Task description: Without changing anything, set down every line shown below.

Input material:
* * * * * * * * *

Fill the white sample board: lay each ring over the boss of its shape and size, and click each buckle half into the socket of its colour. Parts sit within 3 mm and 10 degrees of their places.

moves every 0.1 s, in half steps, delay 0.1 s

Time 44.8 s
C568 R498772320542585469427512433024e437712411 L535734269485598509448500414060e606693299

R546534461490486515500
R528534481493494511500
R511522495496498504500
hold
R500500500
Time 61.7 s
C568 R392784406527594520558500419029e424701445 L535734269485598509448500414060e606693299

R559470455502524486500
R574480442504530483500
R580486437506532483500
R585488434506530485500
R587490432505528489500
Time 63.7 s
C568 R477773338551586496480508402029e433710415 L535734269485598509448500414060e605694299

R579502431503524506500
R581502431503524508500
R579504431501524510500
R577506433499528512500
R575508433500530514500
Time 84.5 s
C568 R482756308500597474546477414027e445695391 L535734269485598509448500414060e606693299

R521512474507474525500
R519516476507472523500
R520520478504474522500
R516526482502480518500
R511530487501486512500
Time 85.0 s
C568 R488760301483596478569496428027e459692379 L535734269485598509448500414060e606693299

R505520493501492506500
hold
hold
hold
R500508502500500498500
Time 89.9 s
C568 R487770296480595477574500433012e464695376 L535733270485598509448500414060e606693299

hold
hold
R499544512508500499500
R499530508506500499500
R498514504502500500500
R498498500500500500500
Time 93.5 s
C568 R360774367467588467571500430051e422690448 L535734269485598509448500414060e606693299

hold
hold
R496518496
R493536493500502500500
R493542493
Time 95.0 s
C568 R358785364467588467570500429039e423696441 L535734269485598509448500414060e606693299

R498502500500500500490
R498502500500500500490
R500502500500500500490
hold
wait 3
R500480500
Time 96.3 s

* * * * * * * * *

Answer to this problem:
Fill the white sample board: lay each ring over the boss of its shape and size, and click each buckle half into the socket of its colour. Parts sit within 3 mm and 10 degrees of their places.

moves every 0.1 s, in half steps, delay 0.1 s

Time 44.8 s
C568 R498772320542585469427512433024e437712411 L535734269485598509448500414060e606693299

R546534461490486515500
R528534481493494511500
R511522495496498504500
hold
R500500500
Time 61.7 s
C568 R392784406527594520558500419029e424701445 L535734269485598509448500414060e606693299

R559470455502524486500
R574480442504530483500
R580486437506532483500
R585488434506530485500
R587490432505528489500
Time 63.7 s
C568 R477773338551586496480508402029e433710415 L535734269485598509448500414060e605694299

R579502431503524506500
R581502431503524508500
R579504431501524510500
R577506433499528512500
R575508433500530514500
Time 84.5 s
C568 R482756308500597474546477414027e445695391 L535734269485598509448500414060e606693299

R521512474507474525500
R519516476507472523500
R520520478504474522500
R516526482502480518500
R511530487501486512500
Time 85.0 s
C568 R488760301483596478569496428027e459692379 L535734269485598509448500414060e606693299

R505520493501492506500
hold
hold
hold
R500508502500500498500
Time 89.9 s
C568 R487770296480595477574500433012e464695376 L535733270485598509448500414060e606693299

hold
hold
R499544512508500499500
R499530508506500499500
R498514504502500500500
R498498500500500500500
Time 93.5 s
C568 R360774367467588467571500430051e422690448 L535734269485598509448500414060e606693299

hold
hold
R496518496
R493536493500502500500
R493542493
Time 95.0 s
C568 R358785364467588467570500429039e423696441 L535734269485598509448500414060e606693299

R498502500500500500490
R498502500500500500490
R500502500500500500490
hold
wait 3
R500480500
Time 96.3 s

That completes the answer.